Hubo tres procesos judiciales, por falsificación, por difamación y para clausurar el museo. Fradin fue absuelto porque acreditó su absoluta ignorancia sobre arqueología prehistórica. A su vez, Porlet siguió porfiando y exigiendo nuevos informes a medida que iban apareciendo métodos de datación más precisos, como la termoluminiscencia y el C14, sin demasiada fortuna. Finalmente, un estudio encargado por el gobierno francés, realizado entre 1983 y 1990, situó el arco de antigüedad del yacimiento entre los siglos III y XX (!), siendo la mayoría objetos altomedievales; con una llamativa puntualización: No había ningún indicio de que el campo de los muertos hubiera sido ocupado antes de la Edad Media, con lo cual, de haber restos prehistóricos, habrían sido colocados posteriormente.

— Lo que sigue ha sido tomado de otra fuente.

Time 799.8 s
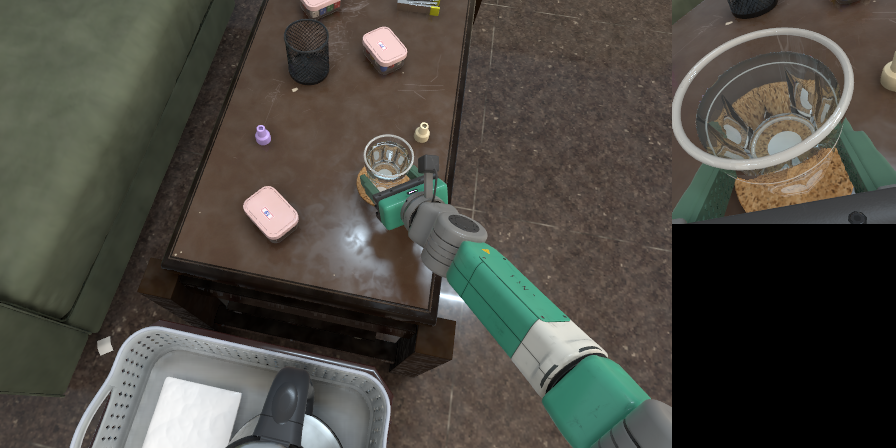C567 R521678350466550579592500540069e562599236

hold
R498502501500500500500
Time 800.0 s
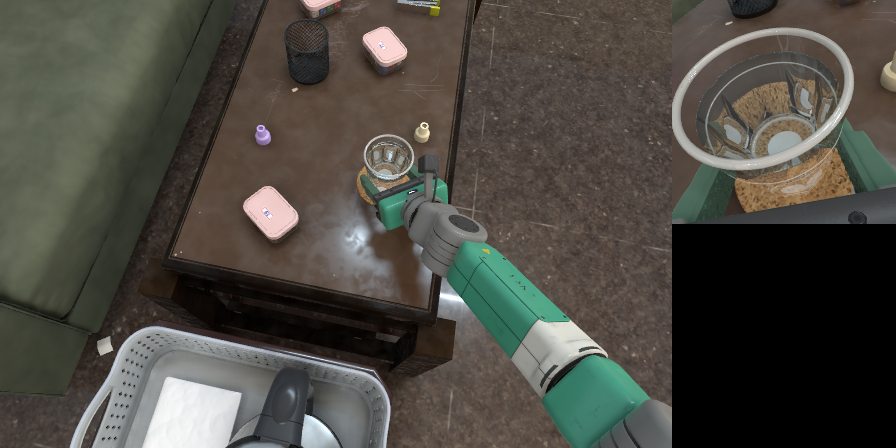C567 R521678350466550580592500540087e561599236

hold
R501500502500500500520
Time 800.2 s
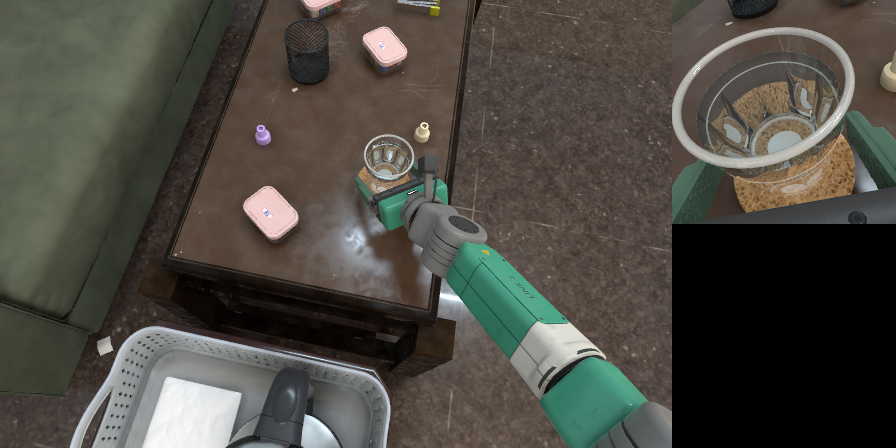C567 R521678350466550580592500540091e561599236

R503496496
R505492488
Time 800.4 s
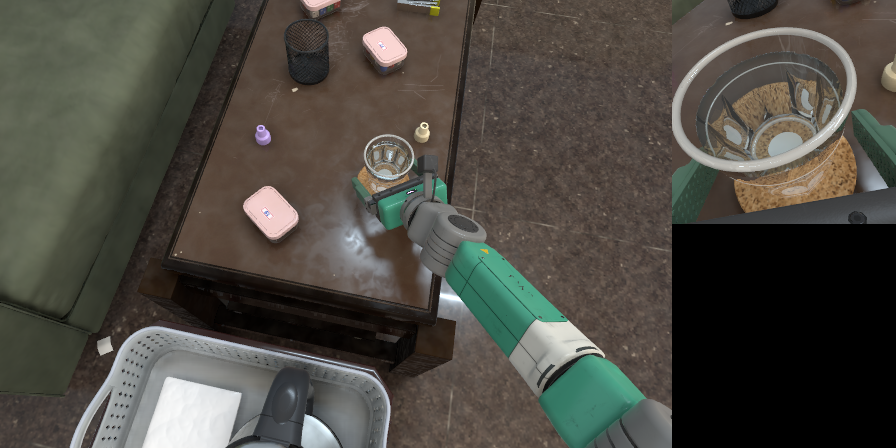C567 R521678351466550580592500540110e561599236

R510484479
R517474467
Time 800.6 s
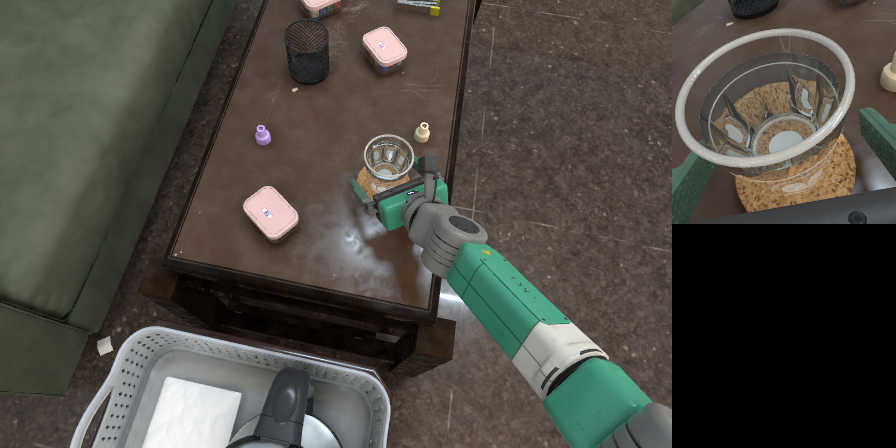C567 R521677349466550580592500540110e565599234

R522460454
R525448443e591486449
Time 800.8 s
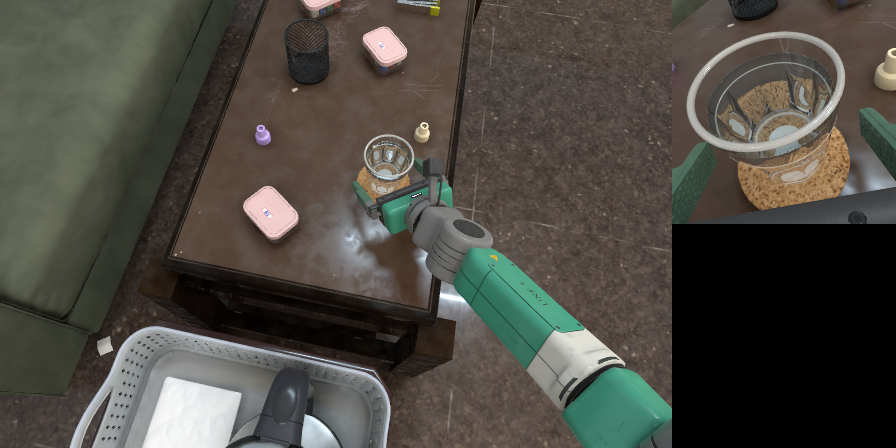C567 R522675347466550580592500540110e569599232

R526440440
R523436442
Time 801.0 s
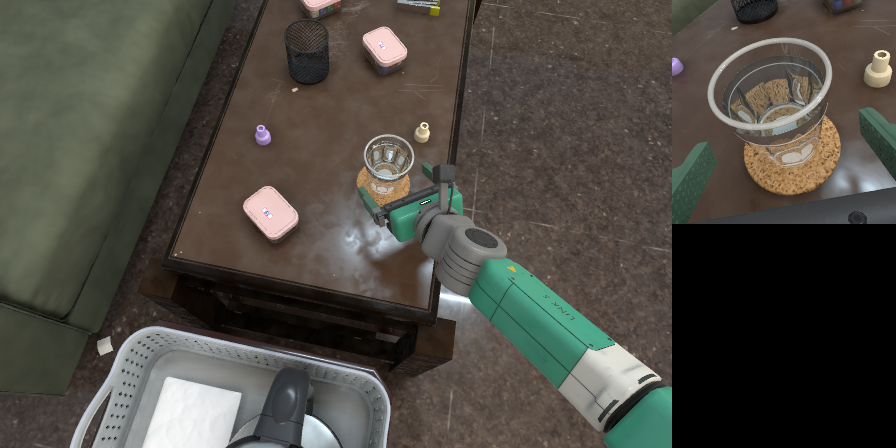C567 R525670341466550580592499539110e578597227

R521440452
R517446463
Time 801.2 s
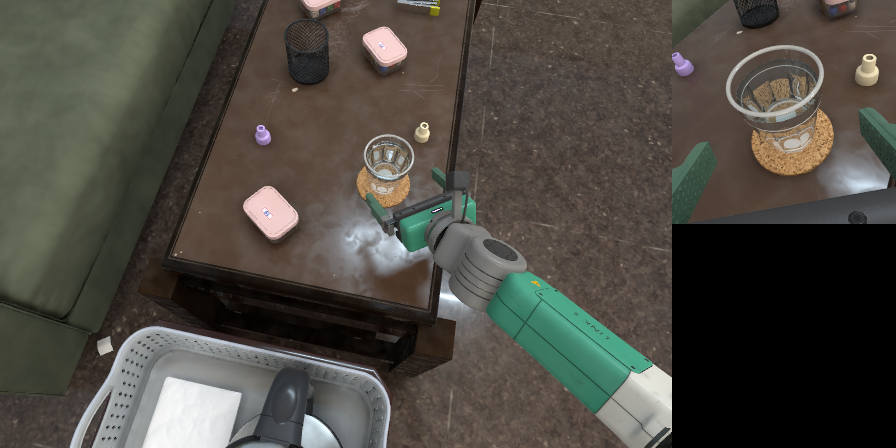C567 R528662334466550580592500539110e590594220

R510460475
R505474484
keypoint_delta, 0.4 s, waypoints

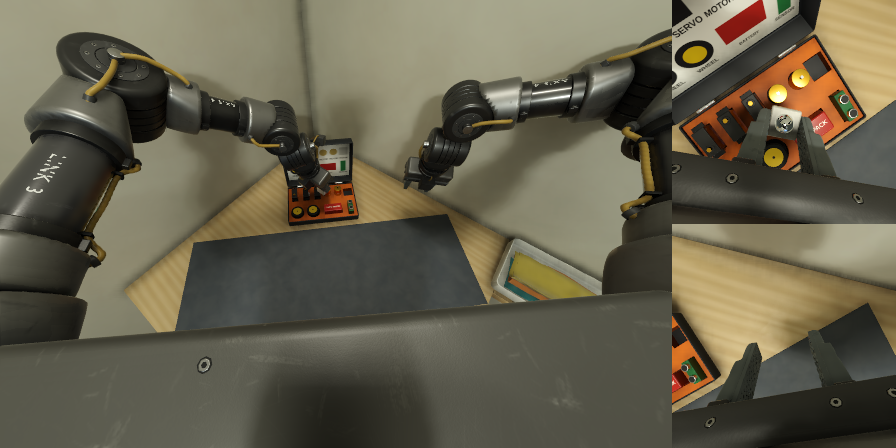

Émile Fradin, quien pese  a haber sido absuelto en juicio por «ignorante», siguió reivindicando el origen neolítico del yacimiento hasta su muerte a los 103 años

A pesar de todo, un grupo de irreductibles siguen agrupados en el Centre International d’Étude et Reherche de Glozel, reivindicando el origen neolítico del campo de los muertos. Y como no podía ser de otra manera, este informe tampoco convenció a los esotéricos partidarios del origen atlante o extraterrestre de las tablillas, que han convertido Glozel en tema de culto y objeto de congresos y documentales divulgativos, dando pábulo a todo tipo de teorías conspirativas para explicar el rechazo de la ciencia oficial a admitir su «verdadera» antigüedad.

Tampoco convenció a Émile Fradin, quien pese  a haber sido absuelto en juicio por «ignorante», siguió reivindicando el origen neolítico del yacimiento hasta su muerte a los 103 años.

Eso sí, hay que reconocer que no sabemos qué decía el informe sobre sobre las tablillas de marras y su supuesto alfabeto, porque no se hizo público. Apareció solo un resumen de 13 páginas que no las menciona para nada. Y da pie a preguntarse que si se admitían restos prehistóricos, aunque introducidos posteriormente, entonces de qué antigüedad eran y por quién.